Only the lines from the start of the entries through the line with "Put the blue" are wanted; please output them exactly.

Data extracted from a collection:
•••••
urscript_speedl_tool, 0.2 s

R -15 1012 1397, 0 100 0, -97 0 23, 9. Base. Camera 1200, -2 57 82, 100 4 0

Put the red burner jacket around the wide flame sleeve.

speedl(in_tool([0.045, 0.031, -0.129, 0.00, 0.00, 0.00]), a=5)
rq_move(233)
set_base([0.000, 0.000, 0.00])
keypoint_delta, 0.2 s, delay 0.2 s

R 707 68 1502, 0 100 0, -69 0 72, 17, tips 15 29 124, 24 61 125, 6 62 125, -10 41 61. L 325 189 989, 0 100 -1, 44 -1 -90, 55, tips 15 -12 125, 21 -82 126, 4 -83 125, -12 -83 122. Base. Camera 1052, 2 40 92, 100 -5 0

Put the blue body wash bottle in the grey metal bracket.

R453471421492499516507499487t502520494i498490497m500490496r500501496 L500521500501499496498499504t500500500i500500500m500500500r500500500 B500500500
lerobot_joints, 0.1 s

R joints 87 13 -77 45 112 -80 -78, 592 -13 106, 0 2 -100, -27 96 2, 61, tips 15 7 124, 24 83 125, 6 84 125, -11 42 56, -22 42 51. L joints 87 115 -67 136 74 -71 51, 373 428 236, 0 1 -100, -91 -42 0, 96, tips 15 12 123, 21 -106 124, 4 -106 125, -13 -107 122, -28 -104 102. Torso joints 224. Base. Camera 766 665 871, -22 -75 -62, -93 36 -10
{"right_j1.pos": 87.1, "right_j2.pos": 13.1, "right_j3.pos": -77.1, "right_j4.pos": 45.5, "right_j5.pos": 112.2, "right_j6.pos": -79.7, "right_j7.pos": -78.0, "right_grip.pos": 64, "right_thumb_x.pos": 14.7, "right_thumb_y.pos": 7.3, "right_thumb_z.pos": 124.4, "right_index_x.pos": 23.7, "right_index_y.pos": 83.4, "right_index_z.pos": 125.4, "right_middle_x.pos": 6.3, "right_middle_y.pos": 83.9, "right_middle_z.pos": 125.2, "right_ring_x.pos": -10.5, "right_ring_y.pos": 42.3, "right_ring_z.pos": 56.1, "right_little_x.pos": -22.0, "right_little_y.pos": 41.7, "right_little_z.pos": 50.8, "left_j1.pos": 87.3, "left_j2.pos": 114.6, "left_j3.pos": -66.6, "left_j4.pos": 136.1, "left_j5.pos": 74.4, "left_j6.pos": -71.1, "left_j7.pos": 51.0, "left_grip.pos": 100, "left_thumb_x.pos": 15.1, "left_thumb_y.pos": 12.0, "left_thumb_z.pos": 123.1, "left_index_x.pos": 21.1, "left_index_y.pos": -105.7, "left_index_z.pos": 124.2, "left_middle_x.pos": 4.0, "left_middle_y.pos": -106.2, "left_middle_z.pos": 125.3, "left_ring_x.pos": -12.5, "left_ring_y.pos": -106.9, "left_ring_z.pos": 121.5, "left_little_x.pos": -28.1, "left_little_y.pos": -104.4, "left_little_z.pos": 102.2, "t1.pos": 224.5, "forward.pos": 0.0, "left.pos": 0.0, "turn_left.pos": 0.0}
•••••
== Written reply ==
urscript_speedl_tool, 0.2 s

R -15 1012 1397, 0 100 0, -97 0 23, 9. Base. Camera 1200, -2 57 82, 100 4 0

Put the red burner jacket around the wide flame sleeve.

speedl(in_tool([0.045, 0.031, -0.129, 0.00, 0.00, 0.00]), a=5)
rq_move(233)
set_base([0.000, 0.000, 0.00])
keypoint_delta, 0.2 s, delay 0.2 s

R 707 68 1502, 0 100 0, -69 0 72, 17, tips 15 29 124, 24 61 125, 6 62 125, -10 41 61. L 325 189 989, 0 100 -1, 44 -1 -90, 55, tips 15 -12 125, 21 -82 126, 4 -83 125, -12 -83 122. Base. Camera 1052, 2 40 92, 100 -5 0

Put the blue body wash bottle in the grey metal bracket.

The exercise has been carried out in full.